11/16/2009 3:20:14 PM

Tags: poultry, home business

Sculpted emu eggs

As the emu fad was passing in 1994, Chuck DeCourley and his wife, Sue, bought a pair of emus. He was looking for a marketable use for the eggs, perhaps something artistic, but simply painting the shells seemed too obvious. Then DeCourley learned of a unique feature of emu eggs — the shells are made of three distinct layers, each of a different color.

There are three primary layers in the shell of an emu egg. The outside is dark green. The middle layer is teal, and the inside layer is nearly white. Occasionally there is a fourth layer, which is thin and rather gray, between the outside layer and the teal layer. Carving the eggshells seemed to use the colors of each layer to the best advantage.
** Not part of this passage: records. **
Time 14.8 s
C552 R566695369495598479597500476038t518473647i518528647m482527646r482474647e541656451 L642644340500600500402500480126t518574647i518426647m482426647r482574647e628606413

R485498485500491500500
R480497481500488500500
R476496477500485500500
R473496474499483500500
So in 1997, after doing some research, DeCourley purchased an engraving system. He taped a snowflake pattern onto an eggshell and started carving. That was a crude experiment, but it was the beginning of a hobby that has held DeCourley’s interest for more than a decade. In January 1998, DeCourley’s father, who was in a nursing home, suggested DeCourley try carving playing cards into an egg. That was supposed to be a practice project, too, but DeCourley was able to give the finished carving to his father for his 68th birthday. His father, being nearly blind at the time, was able to feel the precision carving of the egg and was pleased with the gift.

Getting Ready to Sculpt

To clean the eggs, DeCourley drills a three-eighths-inch hole into the large end of the egg with a diamond bit. Regular drill bits can cause hairline cracks that can’t be easily seen. These cracks would ruin the egg during the carving process. Eggs should be cleaned out when fresh or, at the very least, within three to four months of being laid. Some people use a sander to create a hole in the egg, but the holes generally get large.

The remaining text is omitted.